4.1.2.3.1 Example 1
\[ yy^{\prime \prime }+\left ( y^{\prime }\right ) ^{2}+2axyy^{\prime }+ay^{2}=0 \]
Comparing this to
\(F\left ( x,y,y^{\prime },y^{\prime \prime }\right ) =f\left ( x,y,y^{\prime }\right ) y^{\prime \prime }+g\left ( x,y,y^{\prime }\right ) \) shows that
\begin{align*} f & =y\\ g & =\left ( y^{\prime }\right ) ^{2}+2axyy^{\prime }+ay^{2}\\ & =p^{2}+2axyp+ay^{2}\end{align*}
Therefore (4) becomes
\begin{align} R & =\int fdp+\psi \left ( x,y\right ) \nonumber \\ & =yp+\psi \left ( x,y\right ) \tag {1A}\end{align}
Hence (5) becomes
\begin{align*} g & =\left ( \frac {\partial }{\partial x}\left ( \int fdp\right ) +\psi _{x}\right ) +\left ( \frac {\partial }{\partial y}\left ( \int fdp\right ) +\psi _{y}\right ) p\\ p^{2}+2axyp+ay^{2} & =\left ( \frac {\partial }{\partial x}\left ( yp\right ) +\psi _{x}\right ) +\left ( \frac {\partial }{\partial y}\left ( yp\right ) +\psi _{y}\right ) p \end{align*}
But \(\frac {\partial }{\partial x}\left ( yp\right ) =0\) since \(y,p\) are held constant. It is important to watch for this here.

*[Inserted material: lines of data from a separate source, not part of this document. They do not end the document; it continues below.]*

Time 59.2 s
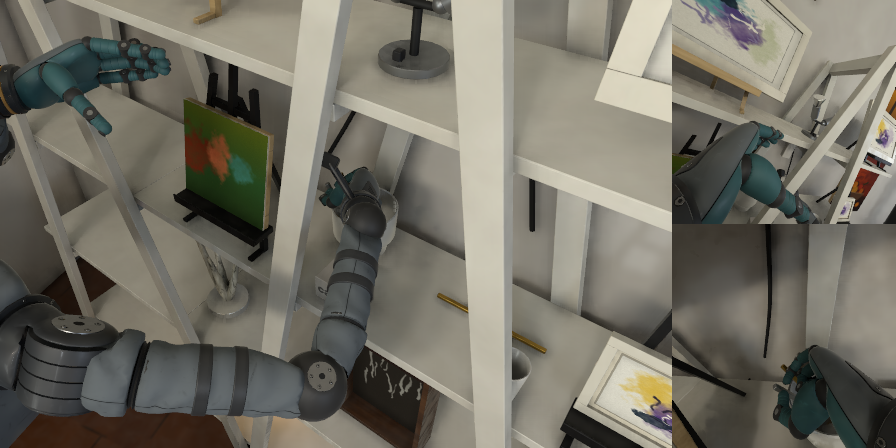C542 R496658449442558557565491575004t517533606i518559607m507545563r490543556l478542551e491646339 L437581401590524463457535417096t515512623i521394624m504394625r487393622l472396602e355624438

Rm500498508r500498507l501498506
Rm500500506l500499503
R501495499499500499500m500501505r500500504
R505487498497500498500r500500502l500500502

Given \(f\left ( x,y\right ) =3x+y\left ( x\right ) \) where \(y\) is
function of \(x\), then when we do \(\frac {\partial f}{\partial x}\) the result is \(3\) and not \(3+y^{\prime }\) because with partial derivatives the \(y\)
is held constant. Similarly \(\frac {\partial }{\partial y}\left ( yp\right ) =p^{2}\). The above becomes
\begin{align*} p^{2}+2axyp+ay^{2} & =\psi _{x}+\left ( p+\psi _{y}\right ) p\\ & =\psi _{x}+p^{2}+\psi _{y}p\\ 2axyp+ay^{2} & =\psi _{x}+\psi _{y}p \end{align*}
Comparing terms shows that
\begin{align} 2axy & =\psi _{y}\tag {2A}\\ ay^{2} & =\psi _{x} \tag {3A}\end{align}
Integrating (2A) w.r.t \(y\) gives
\begin{equation} \psi =axy^{2}+h\left ( x\right ) \tag {4A}\end{equation}
Differentiating the above w.r.t.
\(x\) gives
\(\psi _{x}=ay^{2}+h^{\prime }\left ( x\right ) \). comparing this to
(3A) above gives
\(ay^{2}=ay^{2}+h^{\prime }\left ( x\right ) \), hence
\(h^{\prime }\left ( x\right ) =0\) or
\(h\left ( x\right ) =c\). Therefore (4A) becomes
\[ \psi =axy^{2}+c \]
Substituting the above in
(1A) gives
\[ R=yp+axy^{2}+c \]
Therefore, since
\(R=c_{1}\) a constant, then the above becomes (by merging the
constants)
\begin{align*} yp+axy^{2} & =c_{2}\\ yy^{\prime }+axy^{2} & =c_{2}\end{align*}
This is the reduced ode which needs to be solved for \(y\). The above says that \(R=yy^{\prime }+axy^{2}+c_{2}\). To verify, let
us apply \(F=\frac {d}{dx}R\). This gives
\begin{align*} yy^{\prime \prime }+\left ( y^{\prime }\right ) ^{2}+2axyy^{\prime }+ay^{2} & =\frac {d}{dx}\left ( yy^{\prime }+axy^{2}+c_{2}\right ) \\ & =y^{\prime }y^{\prime }+yy^{\prime \prime }+ay^{2}+2axyy^{\prime }\\ & =yy^{\prime \prime }+\left ( y^{\prime }\right ) ^{2}+2axyy^{\prime }+ay^{2}\end{align*}
Verified.